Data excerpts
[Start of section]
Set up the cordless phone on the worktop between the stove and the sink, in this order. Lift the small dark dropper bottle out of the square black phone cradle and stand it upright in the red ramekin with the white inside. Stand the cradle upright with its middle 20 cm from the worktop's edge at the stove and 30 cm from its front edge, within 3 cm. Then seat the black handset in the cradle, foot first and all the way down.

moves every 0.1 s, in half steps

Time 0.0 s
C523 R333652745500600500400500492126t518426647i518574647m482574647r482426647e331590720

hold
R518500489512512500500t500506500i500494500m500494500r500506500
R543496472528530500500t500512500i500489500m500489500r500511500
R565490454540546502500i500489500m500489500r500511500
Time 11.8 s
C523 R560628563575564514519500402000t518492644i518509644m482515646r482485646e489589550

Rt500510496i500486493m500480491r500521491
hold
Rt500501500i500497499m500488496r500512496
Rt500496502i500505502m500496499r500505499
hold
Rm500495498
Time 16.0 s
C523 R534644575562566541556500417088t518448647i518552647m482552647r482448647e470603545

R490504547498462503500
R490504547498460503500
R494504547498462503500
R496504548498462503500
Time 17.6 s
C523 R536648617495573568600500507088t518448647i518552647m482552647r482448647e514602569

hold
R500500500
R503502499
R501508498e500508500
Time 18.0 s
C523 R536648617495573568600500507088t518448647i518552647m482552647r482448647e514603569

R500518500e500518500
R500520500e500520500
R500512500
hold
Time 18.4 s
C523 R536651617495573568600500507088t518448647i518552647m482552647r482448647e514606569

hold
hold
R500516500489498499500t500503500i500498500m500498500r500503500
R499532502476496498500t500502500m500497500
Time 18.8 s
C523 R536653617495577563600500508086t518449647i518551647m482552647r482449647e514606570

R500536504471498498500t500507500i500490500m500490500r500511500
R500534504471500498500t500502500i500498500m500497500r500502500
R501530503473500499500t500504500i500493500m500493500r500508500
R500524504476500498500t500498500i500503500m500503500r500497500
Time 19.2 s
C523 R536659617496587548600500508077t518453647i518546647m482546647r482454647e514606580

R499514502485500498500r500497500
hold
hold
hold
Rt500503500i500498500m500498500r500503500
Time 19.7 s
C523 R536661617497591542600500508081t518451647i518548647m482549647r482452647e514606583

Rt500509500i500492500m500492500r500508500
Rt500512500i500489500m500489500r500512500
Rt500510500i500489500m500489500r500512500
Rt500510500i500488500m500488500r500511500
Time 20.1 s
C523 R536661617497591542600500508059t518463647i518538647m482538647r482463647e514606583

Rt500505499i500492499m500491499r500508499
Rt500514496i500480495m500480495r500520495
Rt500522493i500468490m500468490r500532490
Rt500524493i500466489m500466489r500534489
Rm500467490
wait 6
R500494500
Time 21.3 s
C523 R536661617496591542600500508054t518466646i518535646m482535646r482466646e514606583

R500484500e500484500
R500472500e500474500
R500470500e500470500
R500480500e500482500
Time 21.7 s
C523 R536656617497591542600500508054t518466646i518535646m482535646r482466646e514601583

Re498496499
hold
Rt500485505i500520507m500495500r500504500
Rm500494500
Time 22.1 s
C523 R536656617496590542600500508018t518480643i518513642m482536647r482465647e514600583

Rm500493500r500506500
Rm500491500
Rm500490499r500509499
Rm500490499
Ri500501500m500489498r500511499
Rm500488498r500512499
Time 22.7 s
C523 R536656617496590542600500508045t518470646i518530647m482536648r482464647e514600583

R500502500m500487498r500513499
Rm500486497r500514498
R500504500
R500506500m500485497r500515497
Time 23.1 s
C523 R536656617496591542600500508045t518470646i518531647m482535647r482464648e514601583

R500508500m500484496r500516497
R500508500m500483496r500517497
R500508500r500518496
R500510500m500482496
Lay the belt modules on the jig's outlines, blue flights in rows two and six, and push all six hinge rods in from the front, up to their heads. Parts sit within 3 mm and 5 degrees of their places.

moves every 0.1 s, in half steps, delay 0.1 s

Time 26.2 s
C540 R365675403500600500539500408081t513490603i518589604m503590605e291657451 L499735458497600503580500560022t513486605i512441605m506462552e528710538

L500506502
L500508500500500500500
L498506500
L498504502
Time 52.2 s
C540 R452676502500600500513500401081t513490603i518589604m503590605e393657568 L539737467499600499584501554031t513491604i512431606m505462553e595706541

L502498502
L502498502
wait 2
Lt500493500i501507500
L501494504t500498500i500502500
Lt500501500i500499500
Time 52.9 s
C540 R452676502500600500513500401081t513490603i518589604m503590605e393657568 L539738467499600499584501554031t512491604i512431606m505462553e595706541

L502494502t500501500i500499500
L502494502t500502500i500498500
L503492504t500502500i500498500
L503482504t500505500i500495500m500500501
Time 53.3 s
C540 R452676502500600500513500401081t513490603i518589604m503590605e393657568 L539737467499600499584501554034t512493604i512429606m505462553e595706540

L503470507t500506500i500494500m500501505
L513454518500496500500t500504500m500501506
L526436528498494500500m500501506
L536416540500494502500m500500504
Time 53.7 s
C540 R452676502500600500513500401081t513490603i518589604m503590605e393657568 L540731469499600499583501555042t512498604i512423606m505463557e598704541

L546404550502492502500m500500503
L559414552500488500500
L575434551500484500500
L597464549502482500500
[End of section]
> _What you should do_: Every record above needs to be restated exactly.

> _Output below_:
Set up the cordless phone on the worktop between the stove and the sink, in this order. Lift the small dark dropper bottle out of the square black phone cradle and stand it upright in the red ramekin with the white inside. Stand the cradle upright with its middle 20 cm from the worktop's edge at the stove and 30 cm from its front edge, within 3 cm. Then seat the black handset in the cradle, foot first and all the way down.

moves every 0.1 s, in half steps

Time 0.0 s
C523 R333652745500600500400500492126t518426647i518574647m482574647r482426647e331590720

hold
R518500489512512500500t500506500i500494500m500494500r500506500
R543496472528530500500t500512500i500489500m500489500r500511500
R565490454540546502500i500489500m500489500r500511500
Time 11.8 s
C523 R560628563575564514519500402000t518492644i518509644m482515646r482485646e489589550

Rt500510496i500486493m500480491r500521491
hold
Rt500501500i500497499m500488496r500512496
Rt500496502i500505502m500496499r500505499
hold
Rm500495498
Time 16.0 s
C523 R534644575562566541556500417088t518448647i518552647m482552647r482448647e470603545

R490504547498462503500
R490504547498460503500
R494504547498462503500
R496504548498462503500
Time 17.6 s
C523 R536648617495573568600500507088t518448647i518552647m482552647r482448647e514602569

hold
R500500500
R503502499
R501508498e500508500
Time 18.0 s
C523 R536648617495573568600500507088t518448647i518552647m482552647r482448647e514603569

R500518500e500518500
R500520500e500520500
R500512500
hold
Time 18.4 s
C523 R536651617495573568600500507088t518448647i518552647m482552647r482448647e514606569

hold
hold
R500516500489498499500t500503500i500498500m500498500r500503500
R499532502476496498500t500502500m500497500
Time 18.8 s
C523 R536653617495577563600500508086t518449647i518551647m482552647r482449647e514606570

R500536504471498498500t500507500i500490500m500490500r500511500
R500534504471500498500t500502500i500498500m500497500r500502500
R501530503473500499500t500504500i500493500m500493500r500508500
R500524504476500498500t500498500i500503500m500503500r500497500
Time 19.2 s
C523 R536659617496587548600500508077t518453647i518546647m482546647r482454647e514606580

R499514502485500498500r500497500
hold
hold
hold
Rt500503500i500498500m500498500r500503500
Time 19.7 s
C523 R536661617497591542600500508081t518451647i518548647m482549647r482452647e514606583

Rt500509500i500492500m500492500r500508500
Rt500512500i500489500m500489500r500512500
Rt500510500i500489500m500489500r500512500
Rt500510500i500488500m500488500r500511500
Time 20.1 s
C523 R536661617497591542600500508059t518463647i518538647m482538647r482463647e514606583

Rt500505499i500492499m500491499r500508499
Rt500514496i500480495m500480495r500520495
Rt500522493i500468490m500468490r500532490
Rt500524493i500466489m500466489r500534489
Rm500467490
wait 6
R500494500
Time 21.3 s
C523 R536661617496591542600500508054t518466646i518535646m482535646r482466646e514606583

R500484500e500484500
R500472500e500474500
R500470500e500470500
R500480500e500482500
Time 21.7 s
C523 R536656617497591542600500508054t518466646i518535646m482535646r482466646e514601583

Re498496499
hold
Rt500485505i500520507m500495500r500504500
Rm500494500
Time 22.1 s
C523 R536656617496590542600500508018t518480643i518513642m482536647r482465647e514600583

Rm500493500r500506500
Rm500491500
Rm500490499r500509499
Rm500490499
Ri500501500m500489498r500511499
Rm500488498r500512499
Time 22.7 s
C523 R536656617496590542600500508045t518470646i518530647m482536648r482464647e514600583

R500502500m500487498r500513499
Rm500486497r500514498
R500504500
R500506500m500485497r500515497
Time 23.1 s
C523 R536656617496591542600500508045t518470646i518531647m482535647r482464648e514601583

R500508500m500484496r500516497
R500508500m500483496r500517497
R500508500r500518496
R500510500m500482496
Lay the belt modules on the jig's outlines, blue flights in rows two and six, and push all six hinge rods in from the front, up to their heads. Parts sit within 3 mm and 5 degrees of their places.

moves every 0.1 s, in half steps, delay 0.1 s

Time 26.2 s
C540 R365675403500600500539500408081t513490603i518589604m503590605e291657451 L499735458497600503580500560022t513486605i512441605m506462552e528710538

L500506502
L500508500500500500500
L498506500
L498504502
Time 52.2 s
C540 R452676502500600500513500401081t513490603i518589604m503590605e393657568 L539737467499600499584501554031t513491604i512431606m505462553e595706541

L502498502
L502498502
wait 2
Lt500493500i501507500
L501494504t500498500i500502500
Lt500501500i500499500
Time 52.9 s
C540 R452676502500600500513500401081t513490603i518589604m503590605e393657568 L539738467499600499584501554031t512491604i512431606m505462553e595706541

L502494502t500501500i500499500
L502494502t500502500i500498500
L503492504t500502500i500498500
L503482504t500505500i500495500m500500501
Time 53.3 s
C540 R452676502500600500513500401081t513490603i518589604m503590605e393657568 L539737467499600499584501554034t512493604i512429606m505462553e595706540

L503470507t500506500i500494500m500501505
L513454518500496500500t500504500m500501506
L526436528498494500500m500501506
L536416540500494502500m500500504
Time 53.7 s
C540 R452676502500600500513500401081t513490603i518589604m503590605e393657568 L540731469499600499583501555042t512498604i512423606m505463557e598704541

L546404550502492502500m500500503
L559414552500488500500
L575434551500484500500
L597464549502482500500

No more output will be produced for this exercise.